- 13 December 2008

Filed under: Business Gas - Catalyst Commercial Services Ltd @ 12:43 pm

UK gas prices at the National Balancing Point fell again Friday after a brief recovery over the past two days, on the back of a long system, traders said Friday. After finishing Thursday’s trading session on a short system, Friday trading started on good supplies. At 11:00 GMT, National Grid data showed excess gas of 21.2 million cubic meters. This was met by a decline in demand of 10.8 million cu m to 380.4 million cu m/d. The bearish system pulled prompt prices down. Another factor linked to the weakening of the prompt were Friday’s losses on the crude oil market. “It seems like the curve is driving the prompt at the moment and not the other way round,” one trader said at 1200 GMT. At noon GMT, within-day traded 2.75 p lower from Thursday’s close at 61.25 p/therm. Day-ahead behaved similarly, losing a penny to trade at 62.25 p/th. Amid continuing colder weather, weekend contracts traded flat at 61.50 p/th.

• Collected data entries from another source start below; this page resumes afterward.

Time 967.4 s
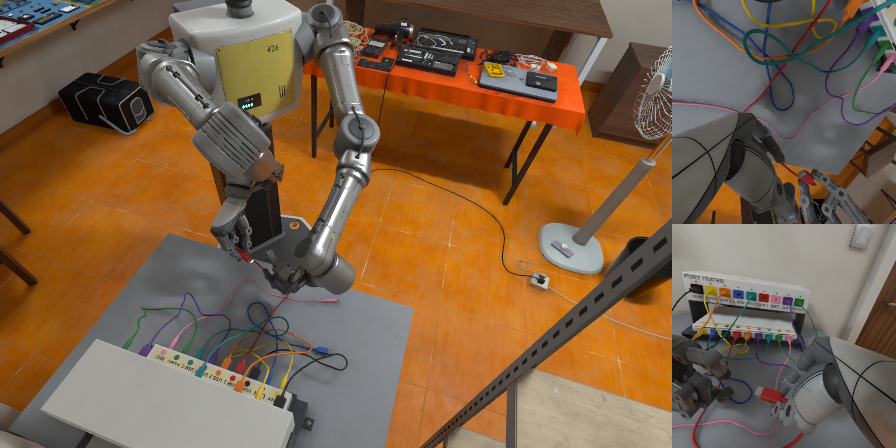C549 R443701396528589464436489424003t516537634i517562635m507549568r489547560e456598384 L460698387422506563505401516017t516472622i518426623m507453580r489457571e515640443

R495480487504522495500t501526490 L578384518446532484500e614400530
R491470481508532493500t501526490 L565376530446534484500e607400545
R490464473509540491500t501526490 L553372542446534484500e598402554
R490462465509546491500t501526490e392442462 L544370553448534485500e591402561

Flows into the UK were largely stable. Norwegian supplies through the Langeled pipeline were flowing at their maximum strength all morning at about 70 million cu m. Facilities at Hornsea had decreased withdrawals somewhat to 10 million cu m. Withdrawals from Partington facilities were stopped. Early Thursday afternoon the onshore LNG storage site at Partington in northwest England had been turned on to withdraw gas at up to 20 million cu m.

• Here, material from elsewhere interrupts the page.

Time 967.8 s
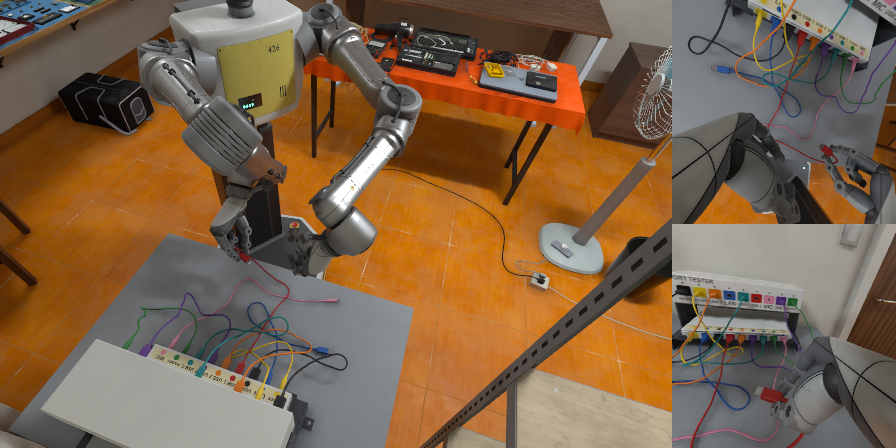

National Grid said Thursday it will be emptying two of the four storage tanks at the end of this storage year, April 30, 2009. The company said it is not planning to refill the two emptied tanks afterward, as the liquefaction plant at the facility is now “reaching the end
of its life.” Rather it will focus on providing a more reliable service from the two remaining tanks. So drawing on Partington could have been partly due to the end of winter plans to shut down, as well as the high demand Thursday. The near curve followed fundamentals on the prompt. January traded down 1.60 p to 61.75 p/th and February traded 1.35 p lower to 62.75 p/th. Further out on the curve the picture was similar. After two relatively stronger days, crude oil weakened again. At 1200 GMT, front month Brent ICE futures traded $2.55 lower from Thursday’s close at $44.84/barrel. Nonetheless, losses on the curve were less dramatic than on the prompt.

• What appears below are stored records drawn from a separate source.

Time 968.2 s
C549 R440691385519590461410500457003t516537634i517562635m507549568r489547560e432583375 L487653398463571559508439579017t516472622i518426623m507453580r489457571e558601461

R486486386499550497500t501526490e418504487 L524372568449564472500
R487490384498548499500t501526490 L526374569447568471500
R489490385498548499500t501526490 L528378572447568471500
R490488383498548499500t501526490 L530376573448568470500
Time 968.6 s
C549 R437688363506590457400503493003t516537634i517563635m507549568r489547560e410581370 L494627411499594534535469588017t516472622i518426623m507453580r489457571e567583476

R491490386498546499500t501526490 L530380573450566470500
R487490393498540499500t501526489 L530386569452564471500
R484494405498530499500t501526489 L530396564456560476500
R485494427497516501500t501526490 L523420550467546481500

According to one curve trader, weaker crude oil was not the only aspect that drove UK gas prices Friday morning. “Oil is helping prices to come down, but there is also people having to get out of their short positions,” he said. This may explain the relative stability of the curve. Summer 2009 was left to trade at 52.25 p/th, down 0.85 p from Thursday’s close. Winter 2009 was also down by 0.85 p to trade at 66.5 p/th. Summer 2010 traded at 56.75 p/th.